As a parting shot, while neutrality is an ideal characteristic of financial reporting, conservatism often introduces a downward bias. Analysts must account for this when evaluating financial statements to ensure a true understanding of a company’s financial health.

Bias in the Application of Accounting Standards

Applying accounting standards often involves significant judgment, regardless of whether the standard itself is neutral. Characterizing the application as conservative or aggressive is largely a matter of intent; as such, it is important to analyze disclosures, facts, and circumstances that can help accurately infer this intent.

Management may manipulate earnings by sacrificing short-term profitability for higher future profits. One example of this is the “big bath” restructuring charge. Both US GAAP and IFRS allow for the accrual of future costs associated with restructurings, often presented along with asset impairments. However, companies sometimes use these provisions to estimate large losses in the current period to make future performance appear better.

In summary, some of the biases in applying accounting standards are big bath and cookie jar reserve accounting:

  • Big Bath Accounting. Companies might inflate restructuring charges and asset impairments to create a significant loss in one period, allowing for improved results in subsequent periods. This practice gained attention in the late 1990s, leading the SEC to issue rules limiting when costs can be categorized as part of a “non-recurring” restructuring event and enhancing transparency around these charges.
  • Cookie Jar Reserve Accounting. This involves overstating allowances for future non-payments of loans to smooth income over time. In 2003, the SEC issued interpretive guidance requiring a separate section in the management discussion and analysis (MD&A) titled “Critical Accounting Estimates.” This section should disclose the nature and uncertainty of material subjective estimates and judgments, in addition to required disclosures in the financial statement notes.

Question 1

Which of the following statements is the most accurate?

  1. Conservative accounting choices may lead to upward biases in current-period financial reports.
  2. Aggressive accounting choices may lead to downward biases in current-period financial reports.
  3. Conservative accounting choices may lead to downward biases in current-period financial reports.

Solution

The correct answer is C.

Conservative accounting choices may lead to downward biases in current-period financial reports.
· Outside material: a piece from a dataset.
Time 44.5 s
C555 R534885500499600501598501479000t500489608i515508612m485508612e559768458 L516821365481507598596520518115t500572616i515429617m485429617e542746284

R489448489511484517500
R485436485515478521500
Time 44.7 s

This results from conservative accounting choices decreasing a company’s reported performance and financial position in the current period.
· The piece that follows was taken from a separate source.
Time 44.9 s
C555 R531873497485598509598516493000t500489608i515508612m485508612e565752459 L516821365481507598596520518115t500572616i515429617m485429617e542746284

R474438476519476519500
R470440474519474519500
A is incorrect because conservative accounting choices lead to downward biases and not upward biases in current-period financial reports.
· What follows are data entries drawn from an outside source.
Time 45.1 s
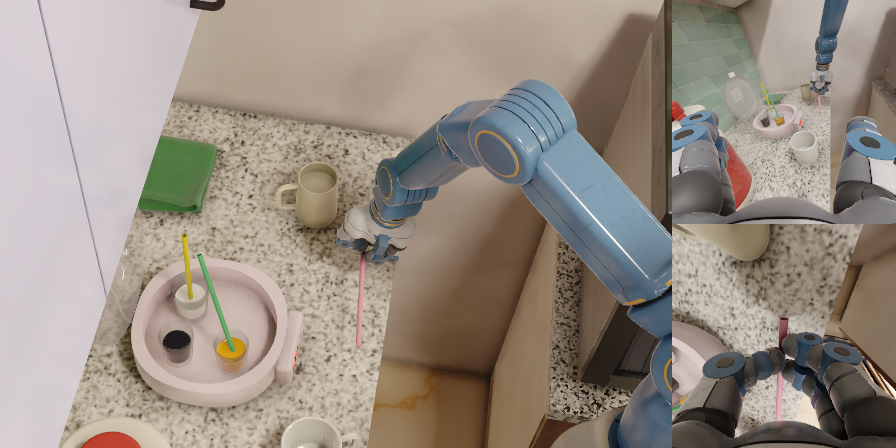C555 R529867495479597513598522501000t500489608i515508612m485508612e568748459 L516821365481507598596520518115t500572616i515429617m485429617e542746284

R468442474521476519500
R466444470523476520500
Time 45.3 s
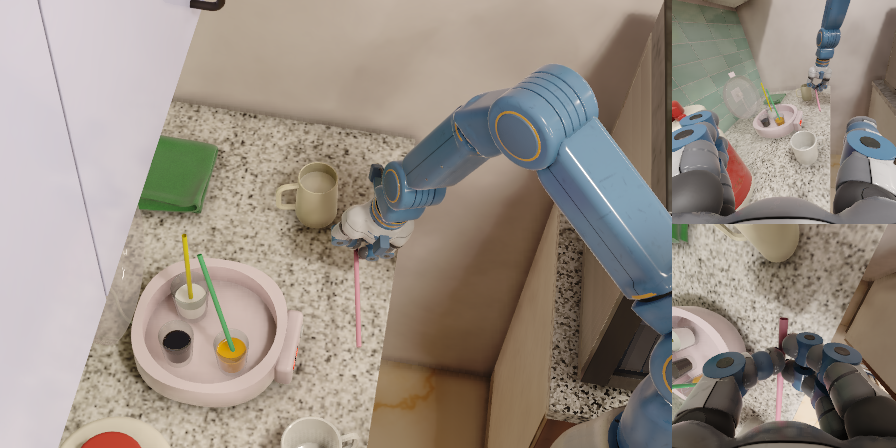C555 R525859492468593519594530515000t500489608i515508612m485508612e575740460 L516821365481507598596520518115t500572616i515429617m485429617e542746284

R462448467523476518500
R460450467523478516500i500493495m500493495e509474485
B is incorrect because aggressive accounting choices lead to upward biases and not downward biases in current-period financial reports.

Question 2

Concerning conservatism and aggressiveness, what are the preferences of managers, investors, and regulators?

  1. Managers prefer aggressiveness, investors prefer conservatism, and regulators prefer neutrality.
  2. Managers prefer aggressiveness, investors prefer conservatism, and regulators prefer conservatism.
  3. Managers prefer conservatism, investors prefer aggressiveness, and regulators prefer aggressiveness.

Solution

The correct answer is A.

Managers prefer aggressiveness since compensation is mainly tied to the company’s financial performance. Investors prefer conservatism since they prefer good surprises over bad surprises. Regulators prefer neutrality because they want the financial results to reflect the company’s actual position.